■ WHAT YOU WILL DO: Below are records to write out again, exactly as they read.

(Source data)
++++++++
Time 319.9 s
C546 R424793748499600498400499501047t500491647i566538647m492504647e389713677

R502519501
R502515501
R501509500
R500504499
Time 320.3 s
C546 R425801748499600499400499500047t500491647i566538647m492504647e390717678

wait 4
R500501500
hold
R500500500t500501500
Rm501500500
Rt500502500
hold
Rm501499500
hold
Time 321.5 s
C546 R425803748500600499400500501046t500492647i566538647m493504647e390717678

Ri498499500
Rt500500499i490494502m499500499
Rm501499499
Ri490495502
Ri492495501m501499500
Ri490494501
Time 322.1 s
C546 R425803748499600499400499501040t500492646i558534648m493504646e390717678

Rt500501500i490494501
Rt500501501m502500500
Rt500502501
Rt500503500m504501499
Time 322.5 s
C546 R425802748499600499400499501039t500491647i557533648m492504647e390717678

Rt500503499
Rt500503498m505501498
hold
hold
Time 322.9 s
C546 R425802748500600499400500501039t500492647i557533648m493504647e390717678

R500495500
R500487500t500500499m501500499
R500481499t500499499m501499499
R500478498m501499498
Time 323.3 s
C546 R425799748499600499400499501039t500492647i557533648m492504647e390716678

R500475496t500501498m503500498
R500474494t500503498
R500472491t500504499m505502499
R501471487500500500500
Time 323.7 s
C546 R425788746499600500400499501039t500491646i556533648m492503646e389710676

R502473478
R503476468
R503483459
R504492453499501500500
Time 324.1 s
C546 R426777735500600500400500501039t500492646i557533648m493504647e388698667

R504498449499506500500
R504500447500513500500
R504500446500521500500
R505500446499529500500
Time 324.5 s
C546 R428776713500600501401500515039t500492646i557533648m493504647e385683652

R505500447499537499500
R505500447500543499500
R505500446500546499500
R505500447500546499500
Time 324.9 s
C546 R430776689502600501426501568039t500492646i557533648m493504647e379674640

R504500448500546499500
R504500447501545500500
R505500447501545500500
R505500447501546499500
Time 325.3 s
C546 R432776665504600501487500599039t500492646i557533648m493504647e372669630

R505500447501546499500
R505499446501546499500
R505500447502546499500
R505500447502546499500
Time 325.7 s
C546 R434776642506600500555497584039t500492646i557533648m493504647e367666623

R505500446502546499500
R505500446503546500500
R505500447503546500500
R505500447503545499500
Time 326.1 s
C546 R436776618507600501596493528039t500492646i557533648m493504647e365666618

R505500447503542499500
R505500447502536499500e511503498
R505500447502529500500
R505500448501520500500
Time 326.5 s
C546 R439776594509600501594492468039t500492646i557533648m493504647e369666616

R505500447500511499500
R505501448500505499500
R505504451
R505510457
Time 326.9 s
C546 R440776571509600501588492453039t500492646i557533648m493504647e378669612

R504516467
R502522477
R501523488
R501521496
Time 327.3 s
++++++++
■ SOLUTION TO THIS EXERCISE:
Time 319.9 s
C546 R424793748499600498400499501047t500491647i566538647m492504647e389713677

R502519501
R502515501
R501509500
R500504499
Time 320.3 s
C546 R425801748499600499400499500047t500491647i566538647m492504647e390717678

wait 4
R500501500
hold
R500500500t500501500
Rm501500500
Rt500502500
hold
Rm501499500
hold
Time 321.5 s
C546 R425803748500600499400500501046t500492647i566538647m493504647e390717678

Ri498499500
Rt500500499i490494502m499500499
Rm501499499
Ri490495502
Ri492495501m501499500
Ri490494501
Time 322.1 s
C546 R425803748499600499400499501040t500492646i558534648m493504646e390717678

Rt500501500i490494501
Rt500501501m502500500
Rt500502501
Rt500503500m504501499
Time 322.5 s
C546 R425802748499600499400499501039t500491647i557533648m492504647e390717678

Rt500503499
Rt500503498m505501498
hold
hold
Time 322.9 s
C546 R425802748500600499400500501039t500492647i557533648m493504647e390717678

R500495500
R500487500t500500499m501500499
R500481499t500499499m501499499
R500478498m501499498
Time 323.3 s
C546 R425799748499600499400499501039t500492647i557533648m492504647e390716678

R500475496t500501498m503500498
R500474494t500503498
R500472491t500504499m505502499
R501471487500500500500
Time 323.7 s
C546 R425788746499600500400499501039t500491646i556533648m492503646e389710676

R502473478
R503476468
R503483459
R504492453499501500500
Time 324.1 s
C546 R426777735500600500400500501039t500492646i557533648m493504647e388698667

R504498449499506500500
R504500447500513500500
R504500446500521500500
R505500446499529500500
Time 324.5 s
C546 R428776713500600501401500515039t500492646i557533648m493504647e385683652

R505500447499537499500
R505500447500543499500
R505500446500546499500
R505500447500546499500
Time 324.9 s
C546 R430776689502600501426501568039t500492646i557533648m493504647e379674640

R504500448500546499500
R504500447501545500500
R505500447501545500500
R505500447501546499500
Time 325.3 s
C546 R432776665504600501487500599039t500492646i557533648m493504647e372669630

R505500447501546499500
R505499446501546499500
R505500447502546499500
R505500447502546499500
Time 325.7 s
C546 R434776642506600500555497584039t500492646i557533648m493504647e367666623

R505500446502546499500
R505500446503546500500
R505500447503546500500
R505500447503545499500
Time 326.1 s
C546 R436776618507600501596493528039t500492646i557533648m493504647e365666618

R505500447503542499500
R505500447502536499500e511503498
R505500447502529500500
R505500448501520500500
Time 326.5 s
C546 R439776594509600501594492468039t500492646i557533648m493504647e369666616

R505500447500511499500
R505501448500505499500
R505504451
R505510457
Time 326.9 s
C546 R440776571509600501588492453039t500492646i557533648m493504647e378669612

R504516467
R502522477
R501523488
R501521496
Time 327.3 s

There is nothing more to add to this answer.